O governo dos EUA encomendou 300 milhões de doses da vacina AstraZeneca, de acordo com o Washington Post. Três vacinas, da Pfizer, Moderna e Johnson & Johnson, já receberam aprovação para uso emergencial.

"Estamos confiantes de que esta vacina pode desempenhar um papel importante na proteção de milhões de pessoas em todo o mundo contra este vírus mortal", disse Mene Pangalos, vice-presidente executivo de Pesquisa e Desenvolvimento Biofarmacêutico da AstraZeneca, em um comunicado à imprensa da empresa. “Estamos nos preparando para submeter essas descobertas à Food and Drug Administration dos EUA e para a liberação de milhões de doses em todos os EUA, caso seja concedida a autorização de uso emergencial dos EUA”.

Com a participação de mais de 32.000 participantes, o teste da vacina AstraZeneca nos EUA foi o maior até o momento para a injeção. As descobertas também mostraram que a vacina oferece 80% de proteção para pessoas mais velhas, que não foram tão bem representadas em estudos anteriores.

"Essas descobertas confirmam os resultados anteriores vistos em ensaios [da vacina AstraZeneca] em todas as populações adultas, mas é empolgante ver pela primeira vez resultados de eficácia semelhantes em pessoas com mais de 65 anos", disse a co-líder Ann Falsy professora de medicina na University of Rochester School of Medicine, disse no comunicado à imprensa da empresa.

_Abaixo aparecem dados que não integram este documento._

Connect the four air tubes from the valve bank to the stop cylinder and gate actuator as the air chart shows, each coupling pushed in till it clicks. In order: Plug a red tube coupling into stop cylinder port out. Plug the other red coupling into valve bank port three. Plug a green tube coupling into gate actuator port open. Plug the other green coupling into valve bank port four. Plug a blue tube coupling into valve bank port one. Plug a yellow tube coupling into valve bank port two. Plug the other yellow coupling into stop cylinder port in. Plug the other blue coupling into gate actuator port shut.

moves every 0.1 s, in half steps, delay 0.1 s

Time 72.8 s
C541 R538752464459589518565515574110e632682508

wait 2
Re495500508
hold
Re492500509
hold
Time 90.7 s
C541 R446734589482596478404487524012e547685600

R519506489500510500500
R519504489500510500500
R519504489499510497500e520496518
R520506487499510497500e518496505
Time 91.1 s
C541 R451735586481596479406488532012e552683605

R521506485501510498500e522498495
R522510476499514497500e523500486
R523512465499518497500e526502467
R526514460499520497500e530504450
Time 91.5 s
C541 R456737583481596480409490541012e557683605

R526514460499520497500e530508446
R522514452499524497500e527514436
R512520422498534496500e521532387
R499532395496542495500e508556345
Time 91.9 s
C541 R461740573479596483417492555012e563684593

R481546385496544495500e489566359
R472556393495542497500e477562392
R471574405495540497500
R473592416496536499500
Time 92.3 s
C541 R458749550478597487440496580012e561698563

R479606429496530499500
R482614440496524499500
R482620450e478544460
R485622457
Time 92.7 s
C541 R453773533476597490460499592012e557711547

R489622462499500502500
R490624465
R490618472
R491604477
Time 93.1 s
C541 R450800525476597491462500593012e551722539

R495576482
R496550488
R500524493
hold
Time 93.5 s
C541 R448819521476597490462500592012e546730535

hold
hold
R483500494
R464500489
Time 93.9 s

Ainda assim, os resultados podem não fazer muita diferença nos Estados Unidos, onde os especialistas em vacinas observaram que a vacina AstraZeneca é diferente.

"Está claro que mais perguntas foram levantadas sobre a vacina AstraZeneca do que sobre qualquer uma das outras vacinas que agora estão licenciadas nos EUA", disse o Dr. Arnold Monto, presidente em exercício do Comitê Consultivo em Vacinas e Produtos Biológicos. FDA, que autoriza todas as vacinas. nos Estados Unidos, disse ele à CNN.

Quanto aos relatos de problemas raros de coagulação, "é difícil desfazer esse sino", disse o Dr. Paul Offit, membro do comitê consultivo do FDA, à CNN. "Uma vez que as pessoas estão com medo, é difícil parar de cuidar delas."

Mesmo que a AstraZeneca receba aprovação de emergência do FDA, é improvável que a vacina esteja disponível antes de maio, relatou o The New York Times.

A vacina da AstraZeneca já foi aprovada em mais de 70 países, mas a autorização dos reguladores dos EUA aumentaria a reputação da vacina em todo o mundo, disse o Times.

Os resultados provisórios anunciados na segunda-feira foram baseados em 141 casos COVID-19 que apareceram em voluntários. Dois terços dos participantes receberam a vacina, com doses de quatro semanas de intervalo, e o restante recebeu um placebo salino.

Nenhum dos voluntários que receberam a vacina desenvolveu sintomas graves ou precisou ser hospitalizado, um importante argumento de venda da injeção. No entanto, a AstraZeneca não divulgou quantos voluntários desenvolveram COVID-19 grave ou tiveram que ser hospitalizados após receber a injeção de placebo, para comparação.